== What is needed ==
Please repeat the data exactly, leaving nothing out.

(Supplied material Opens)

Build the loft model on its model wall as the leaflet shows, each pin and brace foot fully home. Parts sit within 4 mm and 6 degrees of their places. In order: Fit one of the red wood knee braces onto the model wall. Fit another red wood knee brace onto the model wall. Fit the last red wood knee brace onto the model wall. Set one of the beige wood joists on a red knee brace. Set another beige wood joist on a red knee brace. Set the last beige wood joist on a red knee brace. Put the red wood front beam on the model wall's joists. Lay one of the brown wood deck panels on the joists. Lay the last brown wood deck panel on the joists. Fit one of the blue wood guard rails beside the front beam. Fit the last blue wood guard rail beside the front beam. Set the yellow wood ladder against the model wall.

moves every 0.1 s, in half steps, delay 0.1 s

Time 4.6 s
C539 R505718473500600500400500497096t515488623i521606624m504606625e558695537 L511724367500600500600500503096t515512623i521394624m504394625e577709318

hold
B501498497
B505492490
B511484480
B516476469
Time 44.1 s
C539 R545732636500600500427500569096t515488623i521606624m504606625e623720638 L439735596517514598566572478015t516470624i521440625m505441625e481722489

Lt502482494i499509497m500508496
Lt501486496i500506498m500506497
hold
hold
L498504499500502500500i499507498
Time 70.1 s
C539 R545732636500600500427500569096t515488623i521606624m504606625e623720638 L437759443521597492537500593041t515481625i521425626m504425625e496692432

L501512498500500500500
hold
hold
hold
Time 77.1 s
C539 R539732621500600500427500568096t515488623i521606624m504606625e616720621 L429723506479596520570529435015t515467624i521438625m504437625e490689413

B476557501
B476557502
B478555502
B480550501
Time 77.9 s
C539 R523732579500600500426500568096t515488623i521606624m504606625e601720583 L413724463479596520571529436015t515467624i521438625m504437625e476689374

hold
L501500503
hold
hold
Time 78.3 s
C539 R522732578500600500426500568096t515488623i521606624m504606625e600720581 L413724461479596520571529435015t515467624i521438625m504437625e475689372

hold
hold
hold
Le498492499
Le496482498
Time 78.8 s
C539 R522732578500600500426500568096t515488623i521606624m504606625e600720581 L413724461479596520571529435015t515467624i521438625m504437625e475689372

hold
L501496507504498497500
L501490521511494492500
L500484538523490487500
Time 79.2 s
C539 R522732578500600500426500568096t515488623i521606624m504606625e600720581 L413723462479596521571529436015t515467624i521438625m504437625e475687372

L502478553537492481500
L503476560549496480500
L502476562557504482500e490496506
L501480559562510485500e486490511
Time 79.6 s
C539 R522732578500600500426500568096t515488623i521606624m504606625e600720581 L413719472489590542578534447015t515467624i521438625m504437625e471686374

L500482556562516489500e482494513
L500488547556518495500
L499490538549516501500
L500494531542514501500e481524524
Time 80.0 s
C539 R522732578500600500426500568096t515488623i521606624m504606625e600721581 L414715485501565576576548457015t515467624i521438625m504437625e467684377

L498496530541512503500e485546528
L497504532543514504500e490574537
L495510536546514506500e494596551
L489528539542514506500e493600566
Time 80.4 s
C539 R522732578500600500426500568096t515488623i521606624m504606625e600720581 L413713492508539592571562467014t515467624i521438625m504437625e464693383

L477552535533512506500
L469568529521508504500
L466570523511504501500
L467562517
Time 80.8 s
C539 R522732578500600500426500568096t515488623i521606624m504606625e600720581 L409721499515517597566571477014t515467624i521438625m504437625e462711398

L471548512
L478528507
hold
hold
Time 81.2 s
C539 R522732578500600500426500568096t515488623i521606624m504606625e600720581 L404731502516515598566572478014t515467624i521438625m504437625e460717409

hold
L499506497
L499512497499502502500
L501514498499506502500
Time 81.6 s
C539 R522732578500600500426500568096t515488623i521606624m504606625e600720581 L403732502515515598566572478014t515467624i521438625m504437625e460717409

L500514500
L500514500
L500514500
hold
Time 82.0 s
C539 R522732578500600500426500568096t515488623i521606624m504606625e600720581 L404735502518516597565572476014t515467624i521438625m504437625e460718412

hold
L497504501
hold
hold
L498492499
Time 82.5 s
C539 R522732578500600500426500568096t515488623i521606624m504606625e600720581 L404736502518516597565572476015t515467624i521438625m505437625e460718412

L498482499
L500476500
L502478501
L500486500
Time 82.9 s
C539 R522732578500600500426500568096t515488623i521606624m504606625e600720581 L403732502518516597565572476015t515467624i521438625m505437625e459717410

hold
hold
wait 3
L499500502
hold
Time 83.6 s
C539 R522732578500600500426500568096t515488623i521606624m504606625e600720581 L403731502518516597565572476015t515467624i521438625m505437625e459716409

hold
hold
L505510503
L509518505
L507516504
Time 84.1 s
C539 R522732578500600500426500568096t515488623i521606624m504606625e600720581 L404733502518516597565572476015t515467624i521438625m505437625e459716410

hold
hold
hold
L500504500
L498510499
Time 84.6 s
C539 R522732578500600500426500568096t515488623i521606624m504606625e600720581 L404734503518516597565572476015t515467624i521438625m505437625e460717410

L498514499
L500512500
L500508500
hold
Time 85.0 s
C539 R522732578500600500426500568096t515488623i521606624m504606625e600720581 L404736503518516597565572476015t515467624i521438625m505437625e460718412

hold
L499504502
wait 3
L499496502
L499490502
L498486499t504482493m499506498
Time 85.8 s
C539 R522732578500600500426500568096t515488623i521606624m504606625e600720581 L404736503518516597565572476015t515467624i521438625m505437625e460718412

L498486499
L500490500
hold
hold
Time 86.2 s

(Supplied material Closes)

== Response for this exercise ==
Build the loft model on its model wall as the leaflet shows, each pin and brace foot fully home. Parts sit within 4 mm and 6 degrees of their places. In order: Fit one of the red wood knee braces onto the model wall. Fit another red wood knee brace onto the model wall. Fit the last red wood knee brace onto the model wall. Set one of the beige wood joists on a red knee brace. Set another beige wood joist on a red knee brace. Set the last beige wood joist on a red knee brace. Put the red wood front beam on the model wall's joists. Lay one of the brown wood deck panels on the joists. Lay the last brown wood deck panel on the joists. Fit one of the blue wood guard rails beside the front beam. Fit the last blue wood guard rail beside the front beam. Set the yellow wood ladder against the model wall.

moves every 0.1 s, in half steps, delay 0.1 s

Time 4.6 s
C539 R505718473500600500400500497096t515488623i521606624m504606625e558695537 L511724367500600500600500503096t515512623i521394624m504394625e577709318

hold
B501498497
B505492490
B511484480
B516476469
Time 44.1 s
C539 R545732636500600500427500569096t515488623i521606624m504606625e623720638 L439735596517514598566572478015t516470624i521440625m505441625e481722489

Lt502482494i499509497m500508496
Lt501486496i500506498m500506497
hold
hold
L498504499500502500500i499507498
Time 70.1 s
C539 R545732636500600500427500569096t515488623i521606624m504606625e623720638 L437759443521597492537500593041t515481625i521425626m504425625e496692432

L501512498500500500500
hold
hold
hold
Time 77.1 s
C539 R539732621500600500427500568096t515488623i521606624m504606625e616720621 L429723506479596520570529435015t515467624i521438625m504437625e490689413

B476557501
B476557502
B478555502
B480550501
Time 77.9 s
C539 R523732579500600500426500568096t515488623i521606624m504606625e601720583 L413724463479596520571529436015t515467624i521438625m504437625e476689374

hold
L501500503
hold
hold
Time 78.3 s
C539 R522732578500600500426500568096t515488623i521606624m504606625e600720581 L413724461479596520571529435015t515467624i521438625m504437625e475689372

hold
hold
hold
Le498492499
Le496482498
Time 78.8 s
C539 R522732578500600500426500568096t515488623i521606624m504606625e600720581 L413724461479596520571529435015t515467624i521438625m504437625e475689372

hold
L501496507504498497500
L501490521511494492500
L500484538523490487500
Time 79.2 s
C539 R522732578500600500426500568096t515488623i521606624m504606625e600720581 L413723462479596521571529436015t515467624i521438625m504437625e475687372

L502478553537492481500
L503476560549496480500
L502476562557504482500e490496506
L501480559562510485500e486490511
Time 79.6 s
C539 R522732578500600500426500568096t515488623i521606624m504606625e600720581 L413719472489590542578534447015t515467624i521438625m504437625e471686374

L500482556562516489500e482494513
L500488547556518495500
L499490538549516501500
L500494531542514501500e481524524
Time 80.0 s
C539 R522732578500600500426500568096t515488623i521606624m504606625e600721581 L414715485501565576576548457015t515467624i521438625m504437625e467684377

L498496530541512503500e485546528
L497504532543514504500e490574537
L495510536546514506500e494596551
L489528539542514506500e493600566
Time 80.4 s
C539 R522732578500600500426500568096t515488623i521606624m504606625e600720581 L413713492508539592571562467014t515467624i521438625m504437625e464693383

L477552535533512506500
L469568529521508504500
L466570523511504501500
L467562517
Time 80.8 s
C539 R522732578500600500426500568096t515488623i521606624m504606625e600720581 L409721499515517597566571477014t515467624i521438625m504437625e462711398

L471548512
L478528507
hold
hold
Time 81.2 s
C539 R522732578500600500426500568096t515488623i521606624m504606625e600720581 L404731502516515598566572478014t515467624i521438625m504437625e460717409

hold
L499506497
L499512497499502502500
L501514498499506502500
Time 81.6 s
C539 R522732578500600500426500568096t515488623i521606624m504606625e600720581 L403732502515515598566572478014t515467624i521438625m504437625e460717409

L500514500
L500514500
L500514500
hold
Time 82.0 s
C539 R522732578500600500426500568096t515488623i521606624m504606625e600720581 L404735502518516597565572476014t515467624i521438625m504437625e460718412

hold
L497504501
hold
hold
L498492499
Time 82.5 s
C539 R522732578500600500426500568096t515488623i521606624m504606625e600720581 L404736502518516597565572476015t515467624i521438625m505437625e460718412

L498482499
L500476500
L502478501
L500486500
Time 82.9 s
C539 R522732578500600500426500568096t515488623i521606624m504606625e600720581 L403732502518516597565572476015t515467624i521438625m505437625e459717410

hold
hold
wait 3
L499500502
hold
Time 83.6 s
C539 R522732578500600500426500568096t515488623i521606624m504606625e600720581 L403731502518516597565572476015t515467624i521438625m505437625e459716409

hold
hold
L505510503
L509518505
L507516504
Time 84.1 s
C539 R522732578500600500426500568096t515488623i521606624m504606625e600720581 L404733502518516597565572476015t515467624i521438625m505437625e459716410

hold
hold
hold
L500504500
L498510499
Time 84.6 s
C539 R522732578500600500426500568096t515488623i521606624m504606625e600720581 L404734503518516597565572476015t515467624i521438625m505437625e460717410

L498514499
L500512500
L500508500
hold
Time 85.0 s
C539 R522732578500600500426500568096t515488623i521606624m504606625e600720581 L404736503518516597565572476015t515467624i521438625m505437625e460718412

hold
L499504502
wait 3
L499496502
L499490502
L498486499t504482493m499506498
Time 85.8 s
C539 R522732578500600500426500568096t515488623i521606624m504606625e600720581 L404736503518516597565572476015t515467624i521438625m505437625e460718412

L498486499
L500490500
hold
hold
Time 86.2 s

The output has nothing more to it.